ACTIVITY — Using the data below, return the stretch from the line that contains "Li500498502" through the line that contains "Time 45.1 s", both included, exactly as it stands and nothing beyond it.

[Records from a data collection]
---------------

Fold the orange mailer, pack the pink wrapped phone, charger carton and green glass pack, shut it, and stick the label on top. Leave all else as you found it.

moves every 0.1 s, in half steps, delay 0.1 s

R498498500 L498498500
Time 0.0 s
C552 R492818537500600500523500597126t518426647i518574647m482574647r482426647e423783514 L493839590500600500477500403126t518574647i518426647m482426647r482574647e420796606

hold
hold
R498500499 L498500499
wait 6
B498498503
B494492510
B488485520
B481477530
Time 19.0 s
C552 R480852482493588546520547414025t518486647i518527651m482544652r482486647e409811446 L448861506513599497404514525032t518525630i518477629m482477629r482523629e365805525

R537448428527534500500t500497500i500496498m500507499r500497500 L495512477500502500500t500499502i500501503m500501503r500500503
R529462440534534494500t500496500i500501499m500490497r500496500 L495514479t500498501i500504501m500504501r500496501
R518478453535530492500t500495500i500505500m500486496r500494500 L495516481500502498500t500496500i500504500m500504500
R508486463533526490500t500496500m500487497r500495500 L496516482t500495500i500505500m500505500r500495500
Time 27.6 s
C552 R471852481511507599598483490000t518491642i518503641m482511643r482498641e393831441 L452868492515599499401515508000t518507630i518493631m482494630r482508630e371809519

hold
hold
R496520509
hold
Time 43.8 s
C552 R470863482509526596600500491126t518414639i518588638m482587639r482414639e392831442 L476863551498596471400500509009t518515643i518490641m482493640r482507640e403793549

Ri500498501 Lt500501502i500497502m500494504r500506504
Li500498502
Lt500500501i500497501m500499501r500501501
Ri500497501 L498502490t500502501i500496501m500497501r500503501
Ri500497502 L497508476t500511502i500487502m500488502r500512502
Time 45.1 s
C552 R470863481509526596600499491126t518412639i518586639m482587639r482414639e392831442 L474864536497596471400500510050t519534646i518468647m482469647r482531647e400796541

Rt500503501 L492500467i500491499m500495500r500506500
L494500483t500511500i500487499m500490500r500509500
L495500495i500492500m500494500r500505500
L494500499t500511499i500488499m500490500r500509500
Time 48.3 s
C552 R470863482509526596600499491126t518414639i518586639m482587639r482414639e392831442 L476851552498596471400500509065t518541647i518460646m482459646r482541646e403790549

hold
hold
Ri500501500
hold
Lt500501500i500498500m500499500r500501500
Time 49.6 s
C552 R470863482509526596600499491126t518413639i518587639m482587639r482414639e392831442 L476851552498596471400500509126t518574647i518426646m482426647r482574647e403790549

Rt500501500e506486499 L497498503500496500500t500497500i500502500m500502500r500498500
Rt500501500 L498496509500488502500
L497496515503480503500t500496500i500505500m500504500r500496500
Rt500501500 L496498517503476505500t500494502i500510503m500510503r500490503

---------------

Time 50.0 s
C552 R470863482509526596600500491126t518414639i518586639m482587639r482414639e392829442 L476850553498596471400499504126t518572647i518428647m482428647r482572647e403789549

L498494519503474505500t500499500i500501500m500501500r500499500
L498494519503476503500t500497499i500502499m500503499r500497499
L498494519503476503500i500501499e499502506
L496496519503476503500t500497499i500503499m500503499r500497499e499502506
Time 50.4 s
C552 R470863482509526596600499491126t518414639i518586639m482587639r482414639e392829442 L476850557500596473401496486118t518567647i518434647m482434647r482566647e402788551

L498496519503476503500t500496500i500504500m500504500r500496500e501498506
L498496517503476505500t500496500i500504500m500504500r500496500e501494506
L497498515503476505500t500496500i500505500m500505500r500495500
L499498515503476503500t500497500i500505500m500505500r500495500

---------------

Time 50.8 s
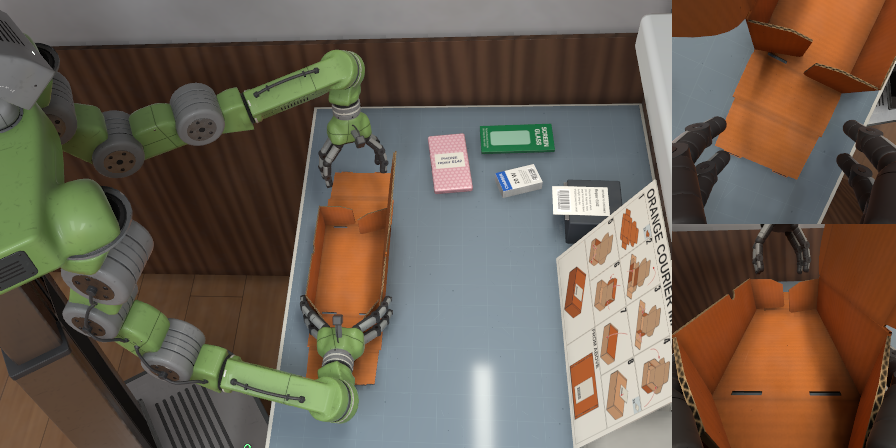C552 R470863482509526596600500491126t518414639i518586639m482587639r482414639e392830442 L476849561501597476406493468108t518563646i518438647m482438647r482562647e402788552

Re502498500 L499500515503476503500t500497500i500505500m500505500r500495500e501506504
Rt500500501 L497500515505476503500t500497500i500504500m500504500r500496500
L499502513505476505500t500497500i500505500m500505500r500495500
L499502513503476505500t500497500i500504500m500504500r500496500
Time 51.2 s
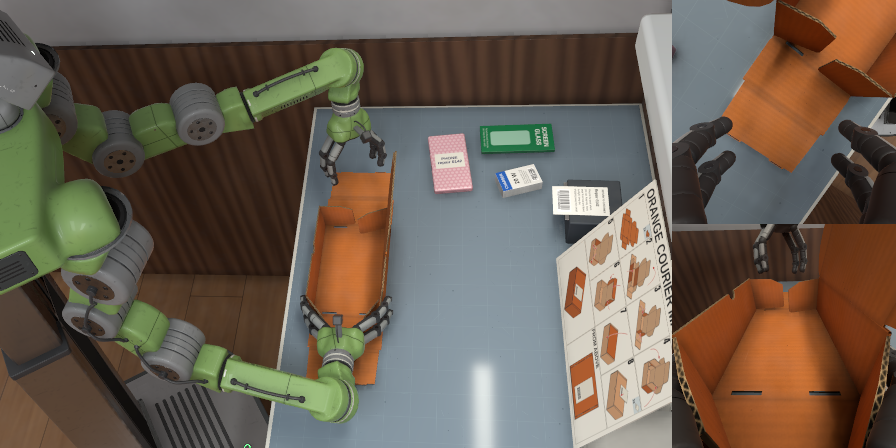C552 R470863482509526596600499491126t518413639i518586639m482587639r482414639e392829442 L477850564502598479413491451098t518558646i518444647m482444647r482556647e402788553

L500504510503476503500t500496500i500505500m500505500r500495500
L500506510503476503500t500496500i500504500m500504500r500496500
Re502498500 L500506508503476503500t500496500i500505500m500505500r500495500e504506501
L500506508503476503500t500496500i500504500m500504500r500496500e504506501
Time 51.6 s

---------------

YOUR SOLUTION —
Li500498502
Lt500500501i500497501m500499501r500501501
Ri500497501 L498502490t500502501i500496501m500497501r500503501
Ri500497502 L497508476t500511502i500487502m500488502r500512502
Time 45.1 s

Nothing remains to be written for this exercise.